Recommendation & advertising (下)

Lesson 54 recommended one item to maximize one click. Real systems serve a slate, across a session, against a budget — and they cannot A/B test every idea. This is where the bandit grows up into a full sequential MDP.

Which core lessons this reuses

Policy gradient (lesson 10) — the slate/session objective is non-differentiable (clicks, dwell, conversions are sampled), so we optimize the policy with the score-function estimator ∇J = 𝔼[G · ∇log π].
Off-policy evaluation / importance sampling (lesson 12) — we cannot run a live experiment for every candidate policy, so we estimate a new policy's value from logged data using the importance ratio ρ = π_new/π_log.

Lesson 54 was a contextual bandit: one state, one action, one reward — a one-step world. This lesson removes the "one-step" assumption.

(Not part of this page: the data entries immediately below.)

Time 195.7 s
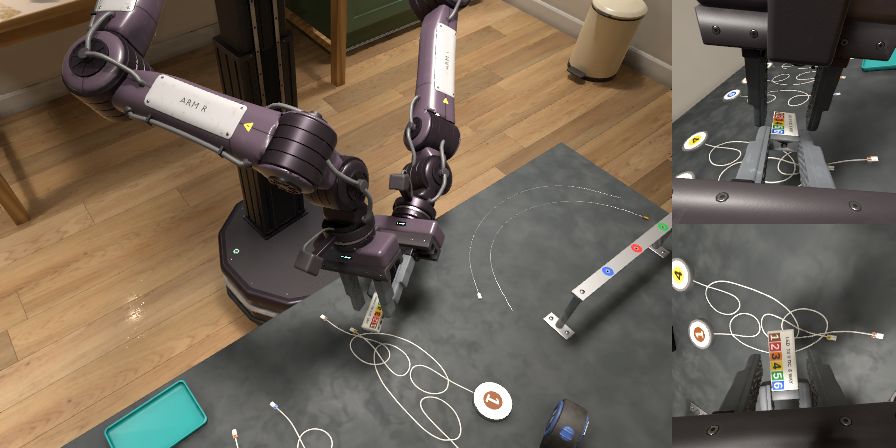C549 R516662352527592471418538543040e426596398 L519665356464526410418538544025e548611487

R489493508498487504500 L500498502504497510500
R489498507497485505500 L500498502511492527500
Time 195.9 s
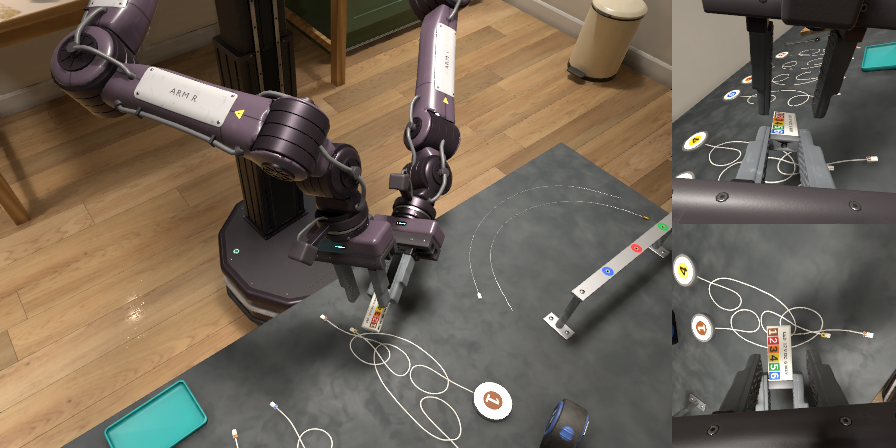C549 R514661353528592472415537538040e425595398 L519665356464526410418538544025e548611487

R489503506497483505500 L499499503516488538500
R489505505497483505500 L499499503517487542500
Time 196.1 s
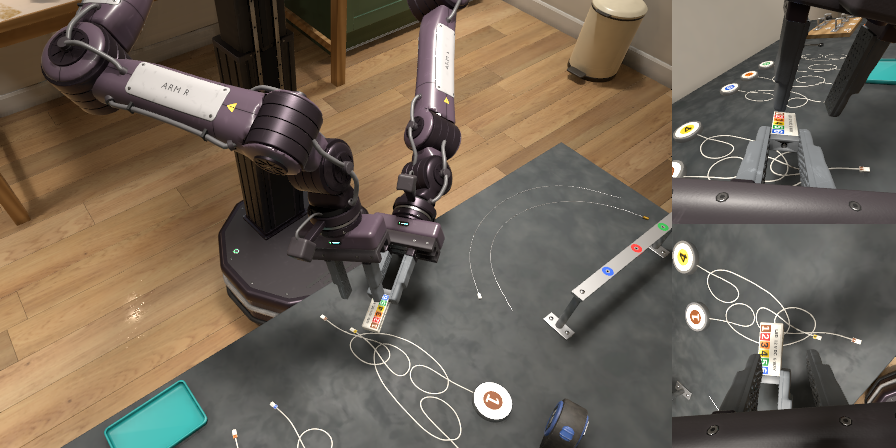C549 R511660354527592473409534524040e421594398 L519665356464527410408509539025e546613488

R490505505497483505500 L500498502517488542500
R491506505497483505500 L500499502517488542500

From one item to a slate to a session

Lesson 54 modeled a recommendation as a contextual bandit: the user context is the state s, the chosen item is the action a, the click is the reward r. One decision, one reward, done. Two things break that picture in production:

You serve a slate, not an item. A feed, a results page, a row of ads — the action is an ordered set of K items. Items interact: a great item in slot 1 can cannibalize clicks below it; two near-duplicates waste a slot. The action space is combinatorial.
You serve across a session. The user comes back. What you show now changes the state later — their mood, their trust, whether they open the app tomorrow. Reward is no longer one-shot; it is a stream you sum over the whole session.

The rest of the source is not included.